Nigeria to benefit as oil seen rallying to $100
Phillip Isakpa is Businessamlive Executive Editor.
You can contact him on phillipi@businessamlive.com with stories and commentary.
January 19, 2022558 views0 comments
Nigeria could be in line for a windfall from a rally in oil prices this year if all the projections by analysts come to pass. It will be good for an economy that has been seriously squeezed by shortfalls in revenues since 2015 and hit by a double whammy recession, which it just barely managed to wriggle out of largely unscathed.
Oil prices have not reached $90, not to talk of $100 per barrels in a long time, but by rallying 50 percent last year a good number of analysts are putting a lot of positive spin to what they believe would be a continuation that could see prices reach three digits.
Nigeria massively depends on earnings from crude oil and its 2022 budget was predicated at an average crude oil price of $62 per barrel. Any rally that sees that significantly exceed that projected price would be a big relief and ring well in the ears of managers of the nation’s economy.

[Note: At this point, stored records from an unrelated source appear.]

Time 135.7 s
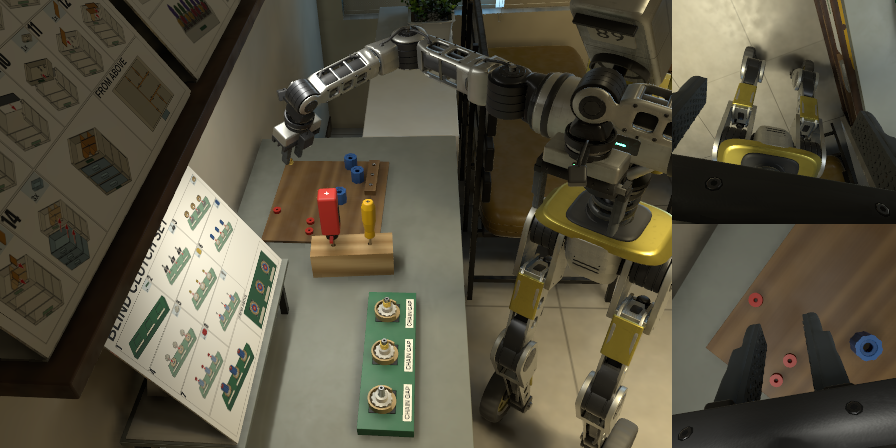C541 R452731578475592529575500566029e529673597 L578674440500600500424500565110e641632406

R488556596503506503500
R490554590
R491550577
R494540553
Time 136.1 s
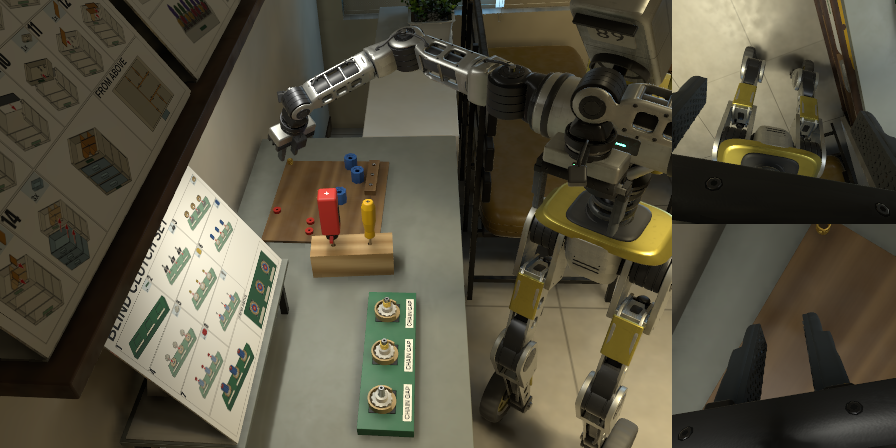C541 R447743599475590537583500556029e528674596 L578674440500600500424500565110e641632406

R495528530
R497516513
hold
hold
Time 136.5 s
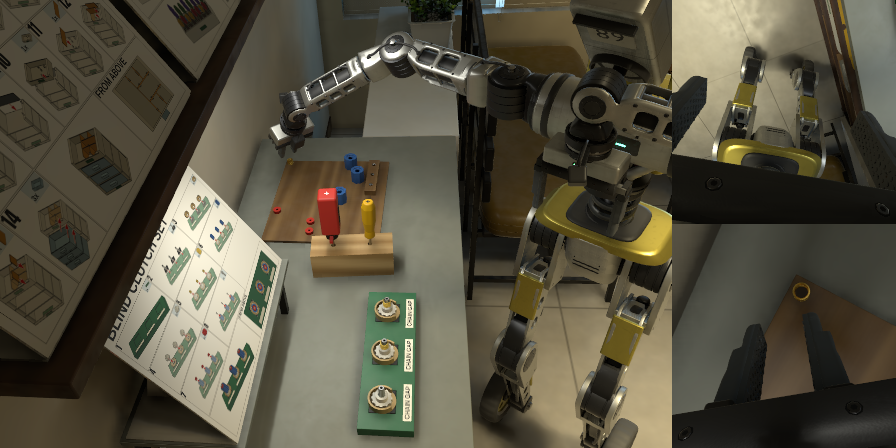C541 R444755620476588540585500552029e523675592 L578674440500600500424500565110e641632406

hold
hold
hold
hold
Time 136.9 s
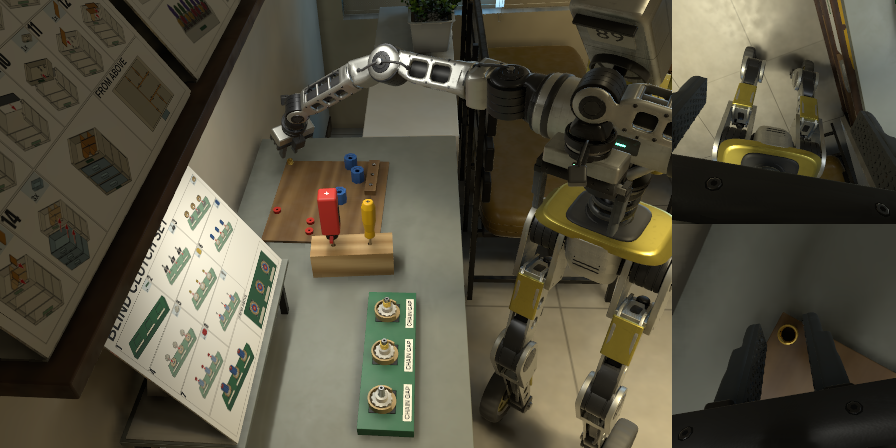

Analysts say after rallying 50 percent last year they can only see it ‘power further ahead’ this year. And they are basing their prediction on a lack of production capacity and limited investment in the sector.
They further say oil prices will be supported by the reluctance of many governments to restore the strict Covid-19 restrictions that hammered the global economy when the pandemic took hold in 2020.
Early signs of this possibility showed up last Wednesday when Brent crude futures traded near $85, hitting two-month highs.
“Assuming China doesn’t suffer a sharp slowdown, that Omicron actually becomes Omi-gone, and with OPEC+’s ability to raise production clearly limited, I see no reason why Brent crude cannot move towards $100 in Q1, possibly sooner,” said Jeffrey Halley, senior market analyst at OANDA.
Also cited is the fact that the Organisation of Petroleum Exporting Countries (OPEC) and OPEC+ are seen to gradually relax the output cuts implemented when demand almost disappeared in 2020.
However, many smaller producers can’t raise supply and others have been wary of pumping too much oil in case of renewed COVID-19 setbacks.
Morgan Stanley can already see Brent at $90 a barrel in the third quarter of this year.
That prediction is predicated on the prospect of depleting crude inventories and low spare capacity by the second half of 2022, and limited investments in the oil and gas sector, which would leave the market with no wiggle room for safety.
JPMorgan analysts, weighing in, said that they could see oil prices rising by up to $30 after the Energy Information Administration (EIA) and Bloomberg lowered OPEC capacity estimates for 2022 by 0.8 million barrels per day (bpd) and 1.2 million bpd, respectively.
And in a rather very optimistic note, JPMorgan said it even expects oil prices to “overshoot” to $125 a barrel this year, and $150 in 2023.
Claudio Galimberti, Rystad Energy’s senior vice-president of analysis, said if OPEC was disciplined and wanted to keep the market tight, it could boost prices to $100.
But he does not consider this a possibility, adding that while oil could “momentarily” reach above $90 this year, downward pressure on prices would come from production increases in Canada, Norway, Brazil and Guyana.
Mohammed Al Rumhi, Omani oil minister, also said that the group doesn’t want to see $100 barrels of oil.
“The world is not ready for that,” Bloomberg quoted Al Rumhi as saying.
High oil prices, which also drive up gasoline and diesel prices, could keep inflation uncomfortably high well into 2022 amid snarled global supply chains, slowing the economic recovery from the pandemic in many countries.
Standard Chartered, meanwhile, has raised its 2022 Brent forecast by $8 to $75 a barrel and its 2023 Brent forecast by $17 to $77.
In a Reuters poll in late December, 35 economists and analysts forecast Brent would average $73.57 a barrel in 2022, about 2 percent lower than the $75.33 consensus in November. The forecast shows the average price for the year, not the peak.
Brent prices have not touched $90 and $100 since 2014, when they were retreating from a high above $115 to as low as $57 by the end of the year.